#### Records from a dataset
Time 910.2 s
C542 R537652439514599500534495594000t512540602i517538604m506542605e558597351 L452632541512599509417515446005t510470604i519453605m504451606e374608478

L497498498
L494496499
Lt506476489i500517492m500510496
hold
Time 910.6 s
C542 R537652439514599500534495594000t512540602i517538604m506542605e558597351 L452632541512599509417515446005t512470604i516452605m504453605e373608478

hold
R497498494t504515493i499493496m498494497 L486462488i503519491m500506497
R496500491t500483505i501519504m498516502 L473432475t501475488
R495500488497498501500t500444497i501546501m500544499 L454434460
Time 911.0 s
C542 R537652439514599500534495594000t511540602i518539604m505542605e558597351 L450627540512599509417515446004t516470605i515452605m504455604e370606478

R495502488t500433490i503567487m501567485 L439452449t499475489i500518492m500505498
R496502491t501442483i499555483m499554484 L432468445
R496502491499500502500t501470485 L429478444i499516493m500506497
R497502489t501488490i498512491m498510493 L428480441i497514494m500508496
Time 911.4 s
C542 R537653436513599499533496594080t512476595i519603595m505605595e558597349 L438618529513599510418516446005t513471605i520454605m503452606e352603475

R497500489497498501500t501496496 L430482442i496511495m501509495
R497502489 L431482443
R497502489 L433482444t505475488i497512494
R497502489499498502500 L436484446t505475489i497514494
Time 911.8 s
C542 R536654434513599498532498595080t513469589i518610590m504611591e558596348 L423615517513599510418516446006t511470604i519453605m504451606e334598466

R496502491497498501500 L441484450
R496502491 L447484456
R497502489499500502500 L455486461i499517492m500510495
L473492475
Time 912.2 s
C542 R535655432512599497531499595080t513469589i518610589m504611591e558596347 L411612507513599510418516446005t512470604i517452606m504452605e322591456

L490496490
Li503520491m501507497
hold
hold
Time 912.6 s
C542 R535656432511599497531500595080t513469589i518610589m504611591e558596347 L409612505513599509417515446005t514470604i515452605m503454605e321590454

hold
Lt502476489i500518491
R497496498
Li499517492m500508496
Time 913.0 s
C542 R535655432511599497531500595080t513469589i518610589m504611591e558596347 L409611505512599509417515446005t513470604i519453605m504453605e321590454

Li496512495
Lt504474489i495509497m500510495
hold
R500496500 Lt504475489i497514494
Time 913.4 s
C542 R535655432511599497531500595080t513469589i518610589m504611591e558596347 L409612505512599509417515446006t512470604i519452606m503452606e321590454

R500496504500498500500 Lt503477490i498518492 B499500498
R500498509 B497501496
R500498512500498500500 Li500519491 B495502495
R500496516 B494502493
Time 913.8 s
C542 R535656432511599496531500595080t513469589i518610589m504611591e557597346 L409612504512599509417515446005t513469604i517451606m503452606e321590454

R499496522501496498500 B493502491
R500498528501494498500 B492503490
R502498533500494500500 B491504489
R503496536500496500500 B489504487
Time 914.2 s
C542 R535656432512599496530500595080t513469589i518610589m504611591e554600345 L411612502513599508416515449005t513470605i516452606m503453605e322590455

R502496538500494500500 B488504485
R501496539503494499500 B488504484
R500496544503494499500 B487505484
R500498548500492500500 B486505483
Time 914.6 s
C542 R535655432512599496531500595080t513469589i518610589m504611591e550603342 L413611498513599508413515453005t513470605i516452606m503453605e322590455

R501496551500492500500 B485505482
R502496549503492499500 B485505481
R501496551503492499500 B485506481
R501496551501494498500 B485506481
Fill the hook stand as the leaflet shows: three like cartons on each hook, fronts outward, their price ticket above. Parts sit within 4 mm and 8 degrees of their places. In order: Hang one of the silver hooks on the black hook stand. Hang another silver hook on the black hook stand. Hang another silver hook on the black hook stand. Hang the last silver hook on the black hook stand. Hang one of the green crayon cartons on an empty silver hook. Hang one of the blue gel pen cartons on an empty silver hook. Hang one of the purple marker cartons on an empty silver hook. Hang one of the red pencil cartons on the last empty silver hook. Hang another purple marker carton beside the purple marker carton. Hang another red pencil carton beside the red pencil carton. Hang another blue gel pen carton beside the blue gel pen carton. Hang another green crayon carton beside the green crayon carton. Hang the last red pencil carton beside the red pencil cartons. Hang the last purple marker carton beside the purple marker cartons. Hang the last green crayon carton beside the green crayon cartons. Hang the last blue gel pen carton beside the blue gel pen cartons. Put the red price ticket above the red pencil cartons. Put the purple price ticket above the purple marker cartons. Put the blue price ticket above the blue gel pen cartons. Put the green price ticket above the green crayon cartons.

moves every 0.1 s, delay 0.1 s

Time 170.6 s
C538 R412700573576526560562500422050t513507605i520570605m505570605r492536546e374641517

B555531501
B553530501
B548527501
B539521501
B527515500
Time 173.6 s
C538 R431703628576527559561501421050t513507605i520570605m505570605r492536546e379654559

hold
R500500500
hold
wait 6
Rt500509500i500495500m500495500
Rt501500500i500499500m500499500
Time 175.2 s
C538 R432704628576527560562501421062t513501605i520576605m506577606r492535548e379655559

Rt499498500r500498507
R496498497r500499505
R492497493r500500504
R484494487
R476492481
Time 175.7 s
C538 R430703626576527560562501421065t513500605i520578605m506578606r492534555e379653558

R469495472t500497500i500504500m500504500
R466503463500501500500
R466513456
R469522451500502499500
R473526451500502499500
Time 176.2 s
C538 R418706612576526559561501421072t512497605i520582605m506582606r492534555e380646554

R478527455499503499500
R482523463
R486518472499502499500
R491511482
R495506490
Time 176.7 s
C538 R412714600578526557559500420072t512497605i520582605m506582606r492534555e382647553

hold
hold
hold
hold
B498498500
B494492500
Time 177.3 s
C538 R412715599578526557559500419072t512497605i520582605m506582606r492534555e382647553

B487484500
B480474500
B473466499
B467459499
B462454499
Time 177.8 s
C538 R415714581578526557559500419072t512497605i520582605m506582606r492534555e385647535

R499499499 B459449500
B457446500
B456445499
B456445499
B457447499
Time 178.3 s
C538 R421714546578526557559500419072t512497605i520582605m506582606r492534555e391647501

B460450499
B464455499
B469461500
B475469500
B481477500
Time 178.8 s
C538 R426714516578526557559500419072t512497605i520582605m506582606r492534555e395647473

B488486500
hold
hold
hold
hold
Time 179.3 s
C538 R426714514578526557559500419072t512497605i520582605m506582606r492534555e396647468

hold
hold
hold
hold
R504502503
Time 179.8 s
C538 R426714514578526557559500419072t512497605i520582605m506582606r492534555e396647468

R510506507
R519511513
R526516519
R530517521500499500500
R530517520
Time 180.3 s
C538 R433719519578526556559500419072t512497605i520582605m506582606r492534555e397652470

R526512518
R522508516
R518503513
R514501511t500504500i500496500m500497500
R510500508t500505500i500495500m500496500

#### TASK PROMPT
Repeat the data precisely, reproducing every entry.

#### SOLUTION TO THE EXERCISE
Time 910.2 s
C542 R537652439514599500534495594000t512540602i517538604m506542605e558597351 L452632541512599509417515446005t510470604i519453605m504451606e374608478

L497498498
L494496499
Lt506476489i500517492m500510496
hold
Time 910.6 s
C542 R537652439514599500534495594000t512540602i517538604m506542605e558597351 L452632541512599509417515446005t512470604i516452605m504453605e373608478

hold
R497498494t504515493i499493496m498494497 L486462488i503519491m500506497
R496500491t500483505i501519504m498516502 L473432475t501475488
R495500488497498501500t500444497i501546501m500544499 L454434460
Time 911.0 s
C542 R537652439514599500534495594000t511540602i518539604m505542605e558597351 L450627540512599509417515446004t516470605i515452605m504455604e370606478

R495502488t500433490i503567487m501567485 L439452449t499475489i500518492m500505498
R496502491t501442483i499555483m499554484 L432468445
R496502491499500502500t501470485 L429478444i499516493m500506497
R497502489t501488490i498512491m498510493 L428480441i497514494m500508496
Time 911.4 s
C542 R537653436513599499533496594080t512476595i519603595m505605595e558597349 L438618529513599510418516446005t513471605i520454605m503452606e352603475

R497500489497498501500t501496496 L430482442i496511495m501509495
R497502489 L431482443
R497502489 L433482444t505475488i497512494
R497502489499498502500 L436484446t505475489i497514494
Time 911.8 s
C542 R536654434513599498532498595080t513469589i518610590m504611591e558596348 L423615517513599510418516446006t511470604i519453605m504451606e334598466

R496502491497498501500 L441484450
R496502491 L447484456
R497502489499500502500 L455486461i499517492m500510495
L473492475
Time 912.2 s
C542 R535655432512599497531499595080t513469589i518610589m504611591e558596347 L411612507513599510418516446005t512470604i517452606m504452605e322591456

L490496490
Li503520491m501507497
hold
hold
Time 912.6 s
C542 R535656432511599497531500595080t513469589i518610589m504611591e558596347 L409612505513599509417515446005t514470604i515452605m503454605e321590454

hold
Lt502476489i500518491
R497496498
Li499517492m500508496
Time 913.0 s
C542 R535655432511599497531500595080t513469589i518610589m504611591e558596347 L409611505512599509417515446005t513470604i519453605m504453605e321590454

Li496512495
Lt504474489i495509497m500510495
hold
R500496500 Lt504475489i497514494
Time 913.4 s
C542 R535655432511599497531500595080t513469589i518610589m504611591e558596347 L409612505512599509417515446006t512470604i519452606m503452606e321590454

R500496504500498500500 Lt503477490i498518492 B499500498
R500498509 B497501496
R500498512500498500500 Li500519491 B495502495
R500496516 B494502493
Time 913.8 s
C542 R535656432511599496531500595080t513469589i518610589m504611591e557597346 L409612504512599509417515446005t513469604i517451606m503452606e321590454

R499496522501496498500 B493502491
R500498528501494498500 B492503490
R502498533500494500500 B491504489
R503496536500496500500 B489504487
Time 914.2 s
C542 R535656432512599496530500595080t513469589i518610589m504611591e554600345 L411612502513599508416515449005t513470605i516452606m503453605e322590455

R502496538500494500500 B488504485
R501496539503494499500 B488504484
R500496544503494499500 B487505484
R500498548500492500500 B486505483
Time 914.6 s
C542 R535655432512599496531500595080t513469589i518610589m504611591e550603342 L413611498513599508413515453005t513470605i516452606m503453605e322590455

R501496551500492500500 B485505482
R502496549503492499500 B485505481
R501496551503492499500 B485506481
R501496551501494498500 B485506481
Fill the hook stand as the leaflet shows: three like cartons on each hook, fronts outward, their price ticket above. Parts sit within 4 mm and 8 degrees of their places. In order: Hang one of the silver hooks on the black hook stand. Hang another silver hook on the black hook stand. Hang another silver hook on the black hook stand. Hang the last silver hook on the black hook stand. Hang one of the green crayon cartons on an empty silver hook. Hang one of the blue gel pen cartons on an empty silver hook. Hang one of the purple marker cartons on an empty silver hook. Hang one of the red pencil cartons on the last empty silver hook. Hang another purple marker carton beside the purple marker carton. Hang another red pencil carton beside the red pencil carton. Hang another blue gel pen carton beside the blue gel pen carton. Hang another green crayon carton beside the green crayon carton. Hang the last red pencil carton beside the red pencil cartons. Hang the last purple marker carton beside the purple marker cartons. Hang the last green crayon carton beside the green crayon cartons. Hang the last blue gel pen carton beside the blue gel pen cartons. Put the red price ticket above the red pencil cartons. Put the purple price ticket above the purple marker cartons. Put the blue price ticket above the blue gel pen cartons. Put the green price ticket above the green crayon cartons.

moves every 0.1 s, delay 0.1 s

Time 170.6 s
C538 R412700573576526560562500422050t513507605i520570605m505570605r492536546e374641517

B555531501
B553530501
B548527501
B539521501
B527515500
Time 173.6 s
C538 R431703628576527559561501421050t513507605i520570605m505570605r492536546e379654559

hold
R500500500
hold
wait 6
Rt500509500i500495500m500495500
Rt501500500i500499500m500499500
Time 175.2 s
C538 R432704628576527560562501421062t513501605i520576605m506577606r492535548e379655559

Rt499498500r500498507
R496498497r500499505
R492497493r500500504
R484494487
R476492481
Time 175.7 s
C538 R430703626576527560562501421065t513500605i520578605m506578606r492534555e379653558

R469495472t500497500i500504500m500504500
R466503463500501500500
R466513456
R469522451500502499500
R473526451500502499500
Time 176.2 s
C538 R418706612576526559561501421072t512497605i520582605m506582606r492534555e380646554

R478527455499503499500
R482523463
R486518472499502499500
R491511482
R495506490
Time 176.7 s
C538 R412714600578526557559500420072t512497605i520582605m506582606r492534555e382647553

hold
hold
hold
hold
B498498500
B494492500
Time 177.3 s
C538 R412715599578526557559500419072t512497605i520582605m506582606r492534555e382647553

B487484500
B480474500
B473466499
B467459499
B462454499
Time 177.8 s
C538 R415714581578526557559500419072t512497605i520582605m506582606r492534555e385647535

R499499499 B459449500
B457446500
B456445499
B456445499
B457447499
Time 178.3 s
C538 R421714546578526557559500419072t512497605i520582605m506582606r492534555e391647501

B460450499
B464455499
B469461500
B475469500
B481477500
Time 178.8 s
C538 R426714516578526557559500419072t512497605i520582605m506582606r492534555e395647473

B488486500
hold
hold
hold
hold
Time 179.3 s
C538 R426714514578526557559500419072t512497605i520582605m506582606r492534555e396647468

hold
hold
hold
hold
R504502503
Time 179.8 s
C538 R426714514578526557559500419072t512497605i520582605m506582606r492534555e396647468

R510506507
R519511513
R526516519
R530517521500499500500
R530517520
Time 180.3 s
C538 R433719519578526556559500419072t512497605i520582605m506582606r492534555e397652470

R526512518
R522508516
R518503513
R514501511t500504500i500496500m500497500
R510500508t500505500i500495500m500496500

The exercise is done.